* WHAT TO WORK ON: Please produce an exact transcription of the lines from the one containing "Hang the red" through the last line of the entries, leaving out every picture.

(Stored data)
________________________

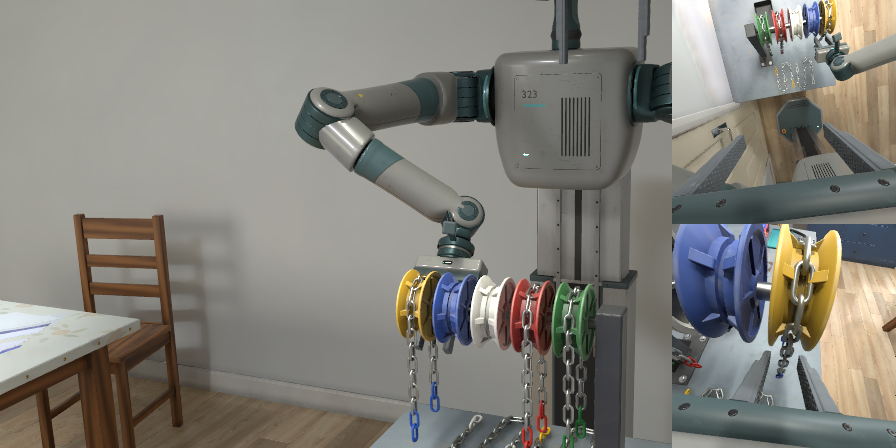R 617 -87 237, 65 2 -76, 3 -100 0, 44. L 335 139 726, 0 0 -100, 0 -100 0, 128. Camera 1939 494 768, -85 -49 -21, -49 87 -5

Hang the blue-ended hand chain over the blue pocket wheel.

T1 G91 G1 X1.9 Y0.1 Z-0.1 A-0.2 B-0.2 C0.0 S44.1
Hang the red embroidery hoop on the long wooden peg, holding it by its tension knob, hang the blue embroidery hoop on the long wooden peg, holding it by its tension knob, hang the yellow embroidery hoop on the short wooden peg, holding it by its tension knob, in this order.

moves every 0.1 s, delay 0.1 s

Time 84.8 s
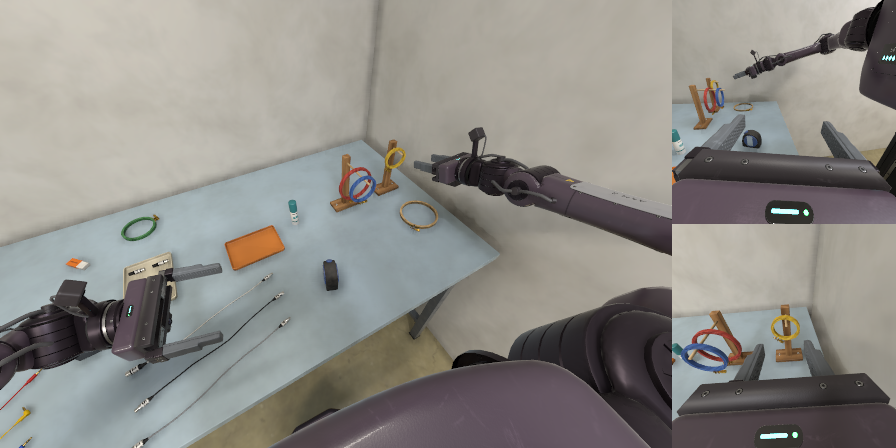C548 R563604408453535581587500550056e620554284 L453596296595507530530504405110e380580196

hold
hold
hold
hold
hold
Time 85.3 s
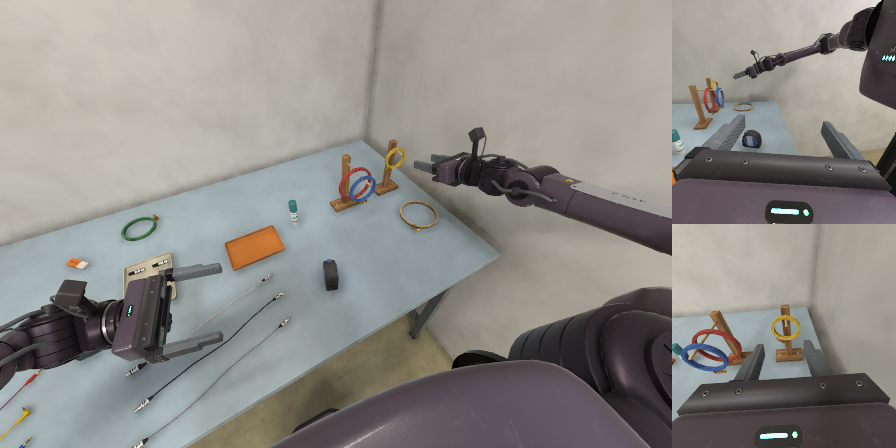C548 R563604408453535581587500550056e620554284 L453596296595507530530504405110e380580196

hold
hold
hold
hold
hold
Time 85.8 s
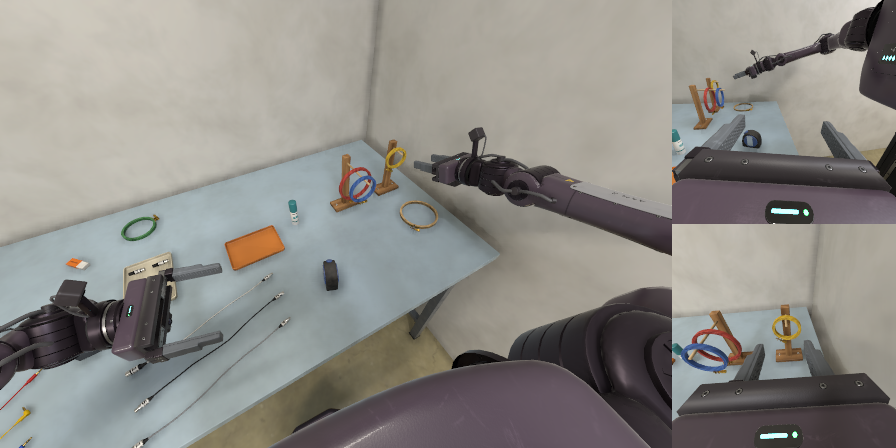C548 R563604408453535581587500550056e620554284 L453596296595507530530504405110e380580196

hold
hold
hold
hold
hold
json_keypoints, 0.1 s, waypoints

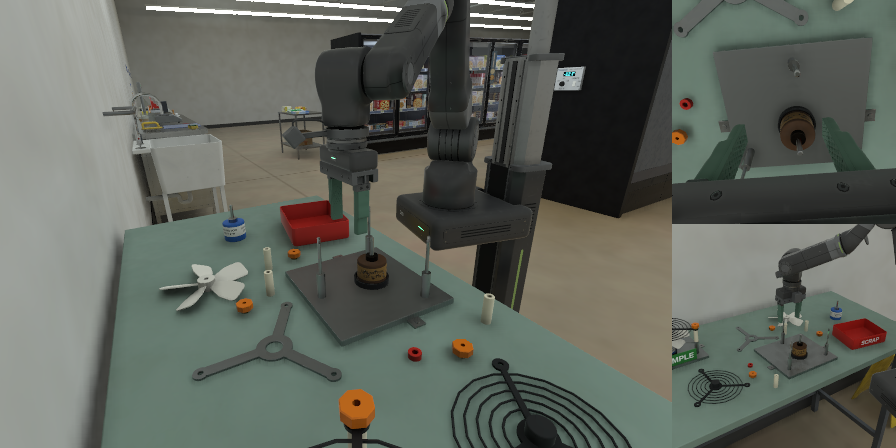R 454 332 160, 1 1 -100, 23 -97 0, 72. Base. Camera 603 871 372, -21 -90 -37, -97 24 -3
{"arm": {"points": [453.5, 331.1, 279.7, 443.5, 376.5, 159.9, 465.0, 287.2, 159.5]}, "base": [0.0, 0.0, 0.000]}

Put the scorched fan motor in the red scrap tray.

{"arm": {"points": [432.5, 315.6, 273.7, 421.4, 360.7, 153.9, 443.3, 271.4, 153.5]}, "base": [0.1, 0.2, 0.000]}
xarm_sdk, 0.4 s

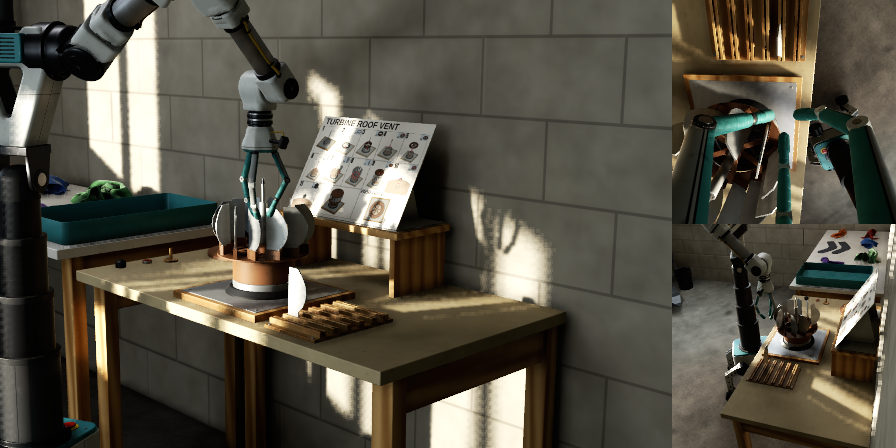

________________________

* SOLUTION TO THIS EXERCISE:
Hang the red embroidery hoop on the long wooden peg, holding it by its tension knob, hang the blue embroidery hoop on the long wooden peg, holding it by its tension knob, hang the yellow embroidery hoop on the short wooden peg, holding it by its tension knob, in this order.

moves every 0.1 s, delay 0.1 s

Time 84.8 s
C548 R563604408453535581587500550056e620554284 L453596296595507530530504405110e380580196

hold
hold
hold
hold
hold
Time 85.3 s
C548 R563604408453535581587500550056e620554284 L453596296595507530530504405110e380580196

hold
hold
hold
hold
hold
Time 85.8 s
C548 R563604408453535581587500550056e620554284 L453596296595507530530504405110e380580196

hold
hold
hold
hold
hold
json_keypoints, 0.1 s, waypoints

R 454 332 160, 1 1 -100, 23 -97 0, 72. Base. Camera 603 871 372, -21 -90 -37, -97 24 -3
{"arm": {"points": [453.5, 331.1, 279.7, 443.5, 376.5, 159.9, 465.0, 287.2, 159.5]}, "base": [0.0, 0.0, 0.000]}

Put the scorched fan motor in the red scrap tray.

{"arm": {"points": [432.5, 315.6, 273.7, 421.4, 360.7, 153.9, 443.3, 271.4, 153.5]}, "base": [0.1, 0.2, 0.000]}
xarm_sdk, 0.4 s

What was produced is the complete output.